When is a Good Time to Buy a Second Home?

There's no one-size-fits-all answer to when is a good time to buy a second home. However, some factors can indicate a favourable market for second-home purchases. A healthy economy with stable or rising property values can be a good sign. Additionally, consider interest rates – lower rates can make financing a second home more affordable.

It's also important to be realistic about your personal finances. Ensure you have a financial safety net in place and carefully assess your ongoing costs, including maintenance, potential vacancy periods if renting the property, and rates.

Why Buy a Second Home?

The reasons for buying a second home are as varied as the properties themselves. Here are some common motivations:

Investment: Renting out your second home can be a steady source of income. Look for locations with high rental yields and strong tenant demand.

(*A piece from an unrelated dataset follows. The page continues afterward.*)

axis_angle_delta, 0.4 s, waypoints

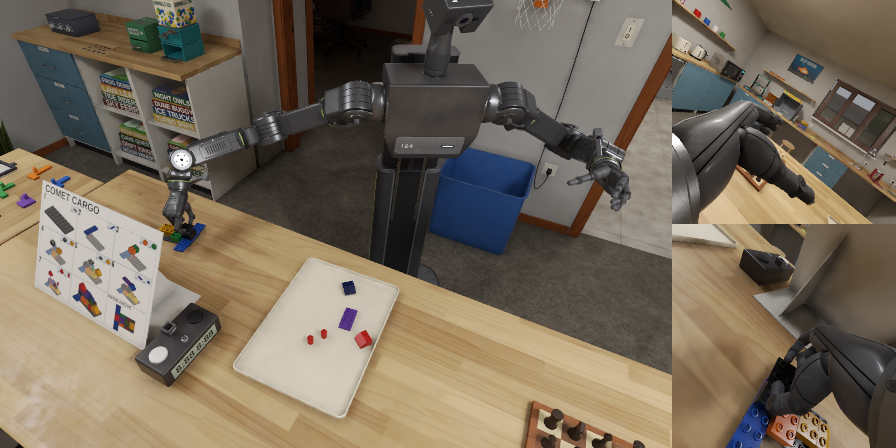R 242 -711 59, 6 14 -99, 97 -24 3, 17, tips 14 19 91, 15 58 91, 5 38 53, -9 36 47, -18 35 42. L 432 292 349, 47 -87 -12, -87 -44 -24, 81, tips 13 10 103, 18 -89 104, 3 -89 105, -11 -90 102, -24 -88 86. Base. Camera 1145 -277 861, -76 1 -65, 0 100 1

Holiday Retreat: Create a home away from home for getaways and family vacations. This can save on accommodation costs in the long run.

Future Planning: A second home can serve as a retirement property or a weekend escape as you get older.

How Much Deposit Do You Need for a Second Home?

Generally, lenders in New Zealand require a higher down payment for second homes compared to primary residences. The specific requirement will depend on the lender, your financial situation, and the loan type.

Can I use my KiwiSaver to Buy a Second House?

While a zero-down payment on a second property might seem appealing, it's not typically possible in New Zealand. KiwiSaver funds also cannot be used for the purchase of an existing investment property.

However, there are ways to maximise your down payment:

Equity: Consider using equity from your existing property through a remortgage. This involves borrowing against the increased value of your primary residence.

Savings: Plan and save diligently to accumulate a substantial down payment.

Can You Use Equity from One House to Buy Another?

As mentioned earlier, remortgaging your existing property is a strategy to access the equity built up in your home to finance a down payment for your second home. It’s important to carefully consider the increased monthly repayments associated with a remortgage. Consulting a financial advisor is recommended to ensure it aligns with your financial goals.

Using Equity to Build New Home

Equity can also be used to build a new home as your second property. This can be particularly advantageous if construction costs are lower than existing property prices.   Remember to factor in building and land development costs when determining the feasibility of this option.

Buying a second home in New Zealand can be a rewarding experience. By carefully considering your financial situation, goals, and market conditions, you can make an informed decision. Remember, Lowe & Co is here to assist you throughout the process.